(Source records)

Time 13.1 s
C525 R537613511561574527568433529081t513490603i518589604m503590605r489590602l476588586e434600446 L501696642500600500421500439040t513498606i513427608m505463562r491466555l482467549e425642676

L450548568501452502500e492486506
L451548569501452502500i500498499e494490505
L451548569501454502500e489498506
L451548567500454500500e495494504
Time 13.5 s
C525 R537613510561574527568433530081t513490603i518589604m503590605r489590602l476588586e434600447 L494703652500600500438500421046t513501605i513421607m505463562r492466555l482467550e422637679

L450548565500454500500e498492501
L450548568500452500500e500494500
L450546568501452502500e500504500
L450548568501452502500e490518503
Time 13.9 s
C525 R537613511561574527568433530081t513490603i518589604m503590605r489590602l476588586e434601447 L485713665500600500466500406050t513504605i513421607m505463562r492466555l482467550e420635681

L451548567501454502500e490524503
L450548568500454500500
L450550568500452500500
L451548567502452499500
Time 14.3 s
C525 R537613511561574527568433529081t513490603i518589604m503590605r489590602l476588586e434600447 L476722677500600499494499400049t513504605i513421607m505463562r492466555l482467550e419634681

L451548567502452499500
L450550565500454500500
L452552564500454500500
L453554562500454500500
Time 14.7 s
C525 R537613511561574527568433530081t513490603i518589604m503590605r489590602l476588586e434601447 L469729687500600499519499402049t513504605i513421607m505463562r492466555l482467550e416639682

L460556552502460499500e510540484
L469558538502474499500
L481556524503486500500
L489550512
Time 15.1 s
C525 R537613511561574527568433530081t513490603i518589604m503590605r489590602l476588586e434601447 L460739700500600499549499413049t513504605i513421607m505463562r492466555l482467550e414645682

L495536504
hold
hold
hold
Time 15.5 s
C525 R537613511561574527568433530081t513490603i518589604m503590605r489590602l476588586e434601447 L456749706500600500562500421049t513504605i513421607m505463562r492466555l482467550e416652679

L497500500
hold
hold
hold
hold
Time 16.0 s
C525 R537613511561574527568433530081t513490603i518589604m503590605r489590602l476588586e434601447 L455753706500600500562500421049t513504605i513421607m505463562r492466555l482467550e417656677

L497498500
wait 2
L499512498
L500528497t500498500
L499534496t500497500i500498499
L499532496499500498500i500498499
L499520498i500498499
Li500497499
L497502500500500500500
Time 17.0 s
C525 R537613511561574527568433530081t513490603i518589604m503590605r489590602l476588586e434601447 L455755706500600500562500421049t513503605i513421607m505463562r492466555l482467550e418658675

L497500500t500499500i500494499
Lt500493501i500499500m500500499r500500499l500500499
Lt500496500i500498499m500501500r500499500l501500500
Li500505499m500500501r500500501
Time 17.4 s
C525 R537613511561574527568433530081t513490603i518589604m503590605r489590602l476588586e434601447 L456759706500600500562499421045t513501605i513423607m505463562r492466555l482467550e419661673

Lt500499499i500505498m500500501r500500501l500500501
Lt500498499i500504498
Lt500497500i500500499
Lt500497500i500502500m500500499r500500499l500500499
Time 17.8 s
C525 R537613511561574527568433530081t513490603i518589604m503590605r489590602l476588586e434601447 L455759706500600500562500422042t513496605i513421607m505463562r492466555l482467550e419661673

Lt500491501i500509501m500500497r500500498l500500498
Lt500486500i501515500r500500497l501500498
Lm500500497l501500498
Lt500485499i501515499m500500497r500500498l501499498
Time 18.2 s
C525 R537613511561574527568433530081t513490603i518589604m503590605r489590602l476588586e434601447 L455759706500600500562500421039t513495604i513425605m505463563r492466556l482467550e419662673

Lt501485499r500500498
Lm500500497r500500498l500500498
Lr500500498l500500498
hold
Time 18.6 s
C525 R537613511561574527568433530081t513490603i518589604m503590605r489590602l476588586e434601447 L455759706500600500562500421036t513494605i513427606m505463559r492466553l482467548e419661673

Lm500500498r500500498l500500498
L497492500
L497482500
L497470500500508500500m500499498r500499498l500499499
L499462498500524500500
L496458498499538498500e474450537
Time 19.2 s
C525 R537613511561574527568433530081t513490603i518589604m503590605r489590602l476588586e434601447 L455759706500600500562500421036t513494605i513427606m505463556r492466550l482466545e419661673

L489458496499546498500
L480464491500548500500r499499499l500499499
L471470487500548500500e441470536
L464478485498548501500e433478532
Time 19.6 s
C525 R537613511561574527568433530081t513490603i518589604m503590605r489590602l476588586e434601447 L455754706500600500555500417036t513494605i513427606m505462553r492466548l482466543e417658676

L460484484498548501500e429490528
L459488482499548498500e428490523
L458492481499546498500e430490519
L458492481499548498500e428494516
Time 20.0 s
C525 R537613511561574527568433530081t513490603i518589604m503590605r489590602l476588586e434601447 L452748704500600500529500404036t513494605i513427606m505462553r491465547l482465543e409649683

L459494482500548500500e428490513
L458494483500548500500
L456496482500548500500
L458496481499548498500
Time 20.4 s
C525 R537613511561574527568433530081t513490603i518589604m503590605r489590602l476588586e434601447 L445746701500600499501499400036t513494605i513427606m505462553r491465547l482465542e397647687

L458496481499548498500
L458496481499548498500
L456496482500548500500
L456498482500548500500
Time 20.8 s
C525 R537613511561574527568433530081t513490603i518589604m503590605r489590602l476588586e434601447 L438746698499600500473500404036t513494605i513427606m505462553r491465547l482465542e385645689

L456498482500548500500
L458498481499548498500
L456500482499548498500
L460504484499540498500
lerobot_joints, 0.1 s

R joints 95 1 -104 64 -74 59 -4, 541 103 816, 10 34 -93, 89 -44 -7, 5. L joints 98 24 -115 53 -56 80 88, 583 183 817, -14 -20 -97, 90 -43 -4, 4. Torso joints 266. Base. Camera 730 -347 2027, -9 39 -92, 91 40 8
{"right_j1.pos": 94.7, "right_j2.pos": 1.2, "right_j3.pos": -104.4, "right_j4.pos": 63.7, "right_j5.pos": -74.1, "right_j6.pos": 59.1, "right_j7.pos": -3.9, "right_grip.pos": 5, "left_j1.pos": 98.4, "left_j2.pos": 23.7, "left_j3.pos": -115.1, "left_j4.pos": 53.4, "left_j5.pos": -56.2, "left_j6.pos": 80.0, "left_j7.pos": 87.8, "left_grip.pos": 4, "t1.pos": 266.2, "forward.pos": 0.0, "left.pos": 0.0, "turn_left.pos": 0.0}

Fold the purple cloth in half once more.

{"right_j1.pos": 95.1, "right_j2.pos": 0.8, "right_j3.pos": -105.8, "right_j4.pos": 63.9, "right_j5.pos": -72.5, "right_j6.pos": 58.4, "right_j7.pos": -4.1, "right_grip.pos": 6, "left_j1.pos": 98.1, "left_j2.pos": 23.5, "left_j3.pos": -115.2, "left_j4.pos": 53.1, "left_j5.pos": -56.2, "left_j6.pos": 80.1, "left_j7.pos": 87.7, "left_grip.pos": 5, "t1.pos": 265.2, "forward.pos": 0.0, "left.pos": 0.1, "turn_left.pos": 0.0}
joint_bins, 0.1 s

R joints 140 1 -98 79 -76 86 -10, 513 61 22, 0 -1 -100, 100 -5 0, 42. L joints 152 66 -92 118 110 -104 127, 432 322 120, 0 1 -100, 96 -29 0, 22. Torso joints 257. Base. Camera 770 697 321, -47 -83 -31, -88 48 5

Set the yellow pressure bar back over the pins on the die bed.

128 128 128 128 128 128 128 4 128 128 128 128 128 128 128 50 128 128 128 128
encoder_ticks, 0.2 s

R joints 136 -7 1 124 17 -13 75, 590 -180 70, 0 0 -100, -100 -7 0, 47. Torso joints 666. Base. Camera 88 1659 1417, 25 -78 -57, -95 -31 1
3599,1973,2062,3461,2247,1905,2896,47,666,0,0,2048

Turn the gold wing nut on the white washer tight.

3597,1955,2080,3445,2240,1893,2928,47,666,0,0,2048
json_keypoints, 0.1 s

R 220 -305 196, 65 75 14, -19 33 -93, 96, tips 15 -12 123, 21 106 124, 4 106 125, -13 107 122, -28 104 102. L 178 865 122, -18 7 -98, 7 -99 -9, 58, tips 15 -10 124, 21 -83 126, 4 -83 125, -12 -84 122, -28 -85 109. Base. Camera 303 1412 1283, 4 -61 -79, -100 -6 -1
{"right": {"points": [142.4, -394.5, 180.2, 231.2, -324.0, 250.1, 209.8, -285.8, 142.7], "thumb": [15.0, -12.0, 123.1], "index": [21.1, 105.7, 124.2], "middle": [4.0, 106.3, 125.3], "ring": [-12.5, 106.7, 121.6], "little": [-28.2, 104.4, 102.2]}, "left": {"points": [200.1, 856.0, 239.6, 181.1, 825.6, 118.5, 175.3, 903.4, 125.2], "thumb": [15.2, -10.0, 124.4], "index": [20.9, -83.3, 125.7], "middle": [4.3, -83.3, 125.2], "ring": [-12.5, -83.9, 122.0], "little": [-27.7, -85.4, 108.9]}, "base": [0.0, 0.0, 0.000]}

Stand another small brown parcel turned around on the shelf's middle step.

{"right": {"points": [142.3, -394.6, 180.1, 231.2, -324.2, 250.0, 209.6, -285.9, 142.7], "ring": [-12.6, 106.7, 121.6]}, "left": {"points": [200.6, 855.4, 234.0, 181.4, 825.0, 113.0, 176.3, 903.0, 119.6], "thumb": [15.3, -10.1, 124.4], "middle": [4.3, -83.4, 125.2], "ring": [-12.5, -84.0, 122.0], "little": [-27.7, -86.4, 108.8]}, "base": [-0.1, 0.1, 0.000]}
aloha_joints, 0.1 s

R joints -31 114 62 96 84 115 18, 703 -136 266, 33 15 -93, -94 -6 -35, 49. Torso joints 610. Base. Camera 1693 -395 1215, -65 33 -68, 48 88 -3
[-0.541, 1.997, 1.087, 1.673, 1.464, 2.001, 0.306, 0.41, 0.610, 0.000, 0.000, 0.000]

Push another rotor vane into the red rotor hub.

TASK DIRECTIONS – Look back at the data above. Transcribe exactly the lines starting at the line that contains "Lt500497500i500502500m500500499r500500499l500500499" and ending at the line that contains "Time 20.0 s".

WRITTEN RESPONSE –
Lt500497500i500502500m500500499r500500499l500500499
Time 17.8 s
C525 R537613511561574527568433530081t513490603i518589604m503590605r489590602l476588586e434601447 L455759706500600500562500422042t513496605i513421607m505463562r492466555l482467550e419661673

Lt500491501i500509501m500500497r500500498l500500498
Lt500486500i501515500r500500497l501500498
Lm500500497l501500498
Lt500485499i501515499m500500497r500500498l501499498
Time 18.2 s
C525 R537613511561574527568433530081t513490603i518589604m503590605r489590602l476588586e434601447 L455759706500600500562500421039t513495604i513425605m505463563r492466556l482467550e419662673

Lt501485499r500500498
Lm500500497r500500498l500500498
Lr500500498l500500498
hold
Time 18.6 s
C525 R537613511561574527568433530081t513490603i518589604m503590605r489590602l476588586e434601447 L455759706500600500562500421036t513494605i513427606m505463559r492466553l482467548e419661673

Lm500500498r500500498l500500498
L497492500
L497482500
L497470500500508500500m500499498r500499498l500499499
L499462498500524500500
L496458498499538498500e474450537
Time 19.2 s
C525 R537613511561574527568433530081t513490603i518589604m503590605r489590602l476588586e434601447 L455759706500600500562500421036t513494605i513427606m505463556r492466550l482466545e419661673

L489458496499546498500
L480464491500548500500r499499499l500499499
L471470487500548500500e441470536
L464478485498548501500e433478532
Time 19.6 s
C525 R537613511561574527568433530081t513490603i518589604m503590605r489590602l476588586e434601447 L455754706500600500555500417036t513494605i513427606m505462553r492466548l482466543e417658676

L460484484498548501500e429490528
L459488482499548498500e428490523
L458492481499546498500e430490519
L458492481499548498500e428494516
Time 20.0 s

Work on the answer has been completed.